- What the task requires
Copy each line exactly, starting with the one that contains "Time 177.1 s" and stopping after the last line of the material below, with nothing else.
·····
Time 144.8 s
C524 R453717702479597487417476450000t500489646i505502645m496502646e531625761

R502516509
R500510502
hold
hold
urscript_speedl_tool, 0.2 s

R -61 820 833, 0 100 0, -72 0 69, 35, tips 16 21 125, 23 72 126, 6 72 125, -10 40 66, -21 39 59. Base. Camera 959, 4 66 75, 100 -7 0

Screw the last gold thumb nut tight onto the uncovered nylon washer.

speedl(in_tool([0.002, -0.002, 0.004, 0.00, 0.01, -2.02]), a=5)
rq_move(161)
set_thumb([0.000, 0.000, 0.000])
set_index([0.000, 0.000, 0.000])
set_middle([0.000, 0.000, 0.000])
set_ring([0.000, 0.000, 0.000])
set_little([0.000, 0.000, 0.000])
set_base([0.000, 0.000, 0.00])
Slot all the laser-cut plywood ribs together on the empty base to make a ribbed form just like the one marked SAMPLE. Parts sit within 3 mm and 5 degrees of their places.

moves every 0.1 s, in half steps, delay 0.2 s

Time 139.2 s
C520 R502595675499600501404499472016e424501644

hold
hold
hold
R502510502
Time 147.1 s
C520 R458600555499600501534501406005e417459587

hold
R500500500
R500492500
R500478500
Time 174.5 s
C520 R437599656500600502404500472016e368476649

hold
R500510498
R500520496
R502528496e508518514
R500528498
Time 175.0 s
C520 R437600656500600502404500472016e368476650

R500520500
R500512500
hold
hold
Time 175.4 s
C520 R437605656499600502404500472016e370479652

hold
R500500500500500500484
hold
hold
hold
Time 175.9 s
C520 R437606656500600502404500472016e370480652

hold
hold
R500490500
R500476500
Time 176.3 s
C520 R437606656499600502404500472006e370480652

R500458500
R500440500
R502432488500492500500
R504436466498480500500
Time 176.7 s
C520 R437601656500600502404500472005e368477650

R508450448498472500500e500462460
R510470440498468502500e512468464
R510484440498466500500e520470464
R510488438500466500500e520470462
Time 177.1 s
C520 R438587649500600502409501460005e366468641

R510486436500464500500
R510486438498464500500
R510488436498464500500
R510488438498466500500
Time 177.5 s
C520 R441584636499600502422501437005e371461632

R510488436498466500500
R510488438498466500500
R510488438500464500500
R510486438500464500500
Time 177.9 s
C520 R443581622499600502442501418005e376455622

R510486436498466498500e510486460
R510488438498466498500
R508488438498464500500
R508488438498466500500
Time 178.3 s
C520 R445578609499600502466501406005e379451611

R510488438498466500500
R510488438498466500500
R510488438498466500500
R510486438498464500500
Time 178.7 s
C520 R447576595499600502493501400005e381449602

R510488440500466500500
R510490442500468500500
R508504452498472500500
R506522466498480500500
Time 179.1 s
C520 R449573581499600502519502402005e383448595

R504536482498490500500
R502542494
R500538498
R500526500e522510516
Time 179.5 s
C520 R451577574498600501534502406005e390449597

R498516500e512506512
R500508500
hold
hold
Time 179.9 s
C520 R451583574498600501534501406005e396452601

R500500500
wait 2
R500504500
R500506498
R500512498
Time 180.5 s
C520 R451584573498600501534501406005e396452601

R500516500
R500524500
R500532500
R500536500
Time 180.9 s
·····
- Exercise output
Time 177.1 s
C520 R438587649500600502409501460005e366468641

R510486436500464500500
R510486438498464500500
R510488436498464500500
R510488438498466500500
Time 177.5 s
C520 R441584636499600502422501437005e371461632

R510488436498466500500
R510488438498466500500
R510488438500464500500
R510486438500464500500
Time 177.9 s
C520 R443581622499600502442501418005e376455622

R510486436498466498500e510486460
R510488438498466498500
R508488438498464500500
R508488438498466500500
Time 178.3 s
C520 R445578609499600502466501406005e379451611

R510488438498466500500
R510488438498466500500
R510488438498466500500
R510486438498464500500
Time 178.7 s
C520 R447576595499600502493501400005e381449602

R510488440500466500500
R510490442500468500500
R508504452498472500500
R506522466498480500500
Time 179.1 s
C520 R449573581499600502519502402005e383448595

R504536482498490500500
R502542494
R500538498
R500526500e522510516
Time 179.5 s
C520 R451577574498600501534502406005e390449597

R498516500e512506512
R500508500
hold
hold
Time 179.9 s
C520 R451583574498600501534501406005e396452601

R500500500
wait 2
R500504500
R500506498
R500512498
Time 180.5 s
C520 R451584573498600501534501406005e396452601

R500516500
R500524500
R500532500
R500536500
Time 180.9 s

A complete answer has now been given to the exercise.